また、本番は来られないからとリハーサルに、そしてご丁寧にご連絡をいただきました皆様、そして支えていただきました皆様のお心遣い、誠にありがとうございました。
この場をお借りして御礼申し上げるとともに、感謝申し上げます。

温かな雰囲気に包まれての、私事私情満載でお送りしたプログラムとなってしまいましたが、本当にやってよかったと自負しております。
そして父との約束を少なからず果たせたのではないかと思っております。
“いのちとはただ 待ちぼうけのことではないか”
こちらに会中にお話しさせていただいた僕が“日本のうた”に拘ってきた理由を書こうと思いましたが、整理しきれないのでまたの機会に。

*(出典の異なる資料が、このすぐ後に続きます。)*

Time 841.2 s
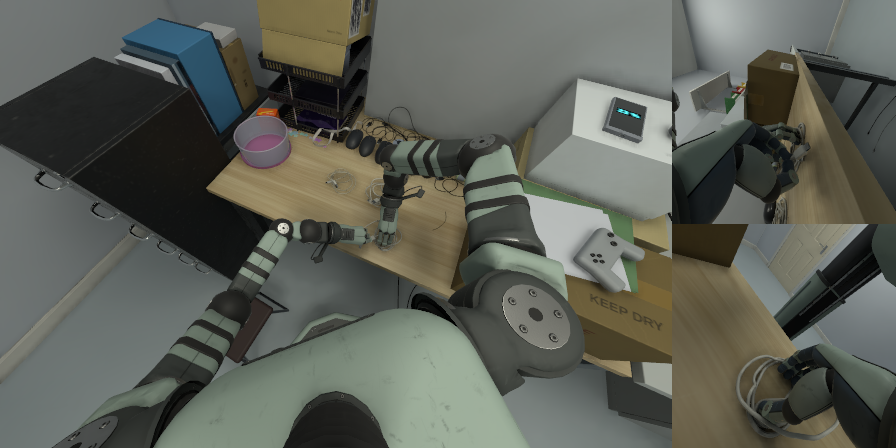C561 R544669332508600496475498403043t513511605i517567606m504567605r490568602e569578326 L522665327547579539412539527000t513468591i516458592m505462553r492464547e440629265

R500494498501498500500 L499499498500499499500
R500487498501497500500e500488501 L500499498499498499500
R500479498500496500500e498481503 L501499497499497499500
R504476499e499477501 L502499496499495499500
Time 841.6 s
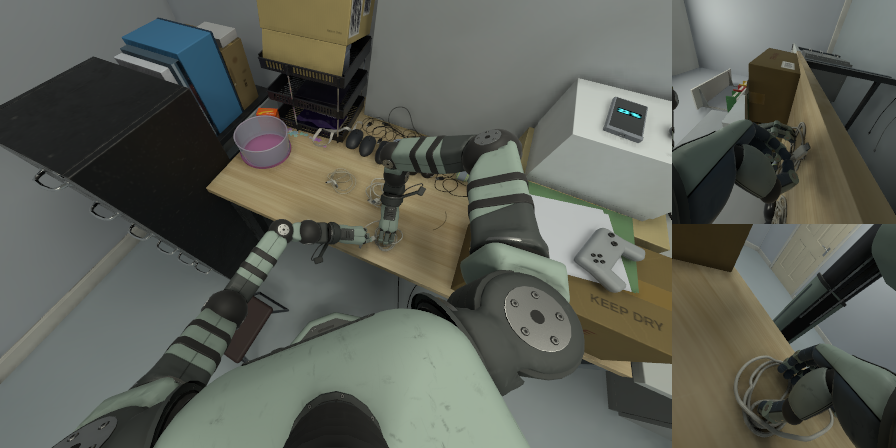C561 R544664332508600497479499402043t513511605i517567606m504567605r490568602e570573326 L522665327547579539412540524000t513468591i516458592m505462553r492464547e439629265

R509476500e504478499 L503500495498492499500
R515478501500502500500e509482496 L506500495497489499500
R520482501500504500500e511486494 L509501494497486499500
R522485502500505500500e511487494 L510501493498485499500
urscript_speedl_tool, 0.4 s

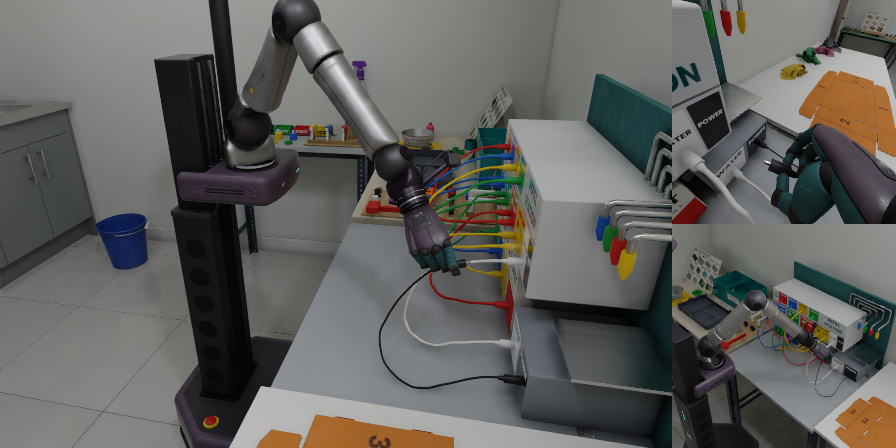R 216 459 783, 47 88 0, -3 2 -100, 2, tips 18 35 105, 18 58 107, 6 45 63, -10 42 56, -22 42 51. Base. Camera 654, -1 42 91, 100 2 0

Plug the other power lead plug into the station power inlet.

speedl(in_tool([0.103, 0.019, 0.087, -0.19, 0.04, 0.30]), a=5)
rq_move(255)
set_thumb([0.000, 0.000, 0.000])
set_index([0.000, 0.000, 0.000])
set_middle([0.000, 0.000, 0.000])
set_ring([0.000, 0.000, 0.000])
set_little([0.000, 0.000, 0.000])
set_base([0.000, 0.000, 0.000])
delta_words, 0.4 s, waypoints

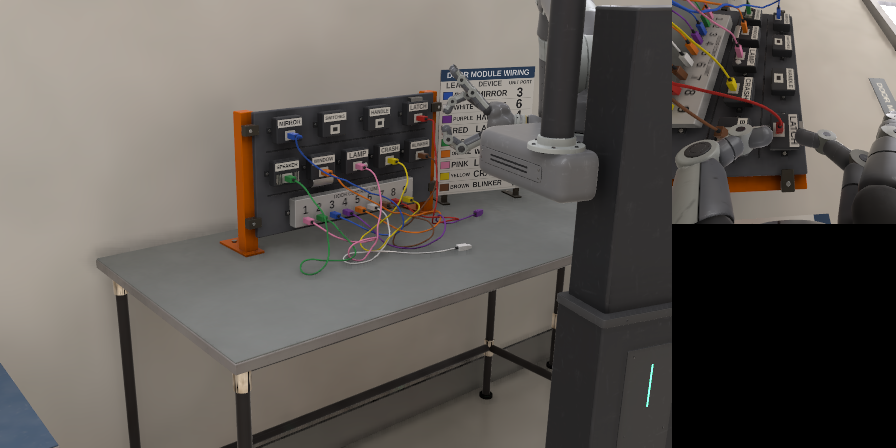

そしてこれも私事ですが来年もソロリサイタルを開催させていただこうかと企画中です。
テーマは“故郷”
富山で生まれ育った年月と東京での生活の年月がちょうど18年と半分になります。
その間に日本国内でも“故郷”の変容を目の当たりにしてきましたが、果たして富山は。。。
少し考える時間に出来たらと思います。
また、ご案内させていただきます。
実家のピアノとテーマの一つ梔子

演奏会の写真を撮るのを忘れておりました。。。